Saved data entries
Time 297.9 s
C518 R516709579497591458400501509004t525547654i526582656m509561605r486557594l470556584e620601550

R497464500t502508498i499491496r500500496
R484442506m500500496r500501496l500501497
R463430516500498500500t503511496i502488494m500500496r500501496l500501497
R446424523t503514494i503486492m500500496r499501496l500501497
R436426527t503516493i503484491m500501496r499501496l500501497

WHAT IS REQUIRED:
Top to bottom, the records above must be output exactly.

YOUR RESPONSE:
Time 297.9 s
C518 R516709579497591458400501509004t525547654i526582656m509561605r486557594l470556584e620601550

R497464500t502508498i499491496r500500496
R484442506m500500496r500501496l500501497
R463430516500498500500t503511496i502488494m500500496r500501496l500501497
R446424523t503514494i503486492m500500496r499501496l500501497
R436426527t503516493i503484491m500501496r499501496l500501497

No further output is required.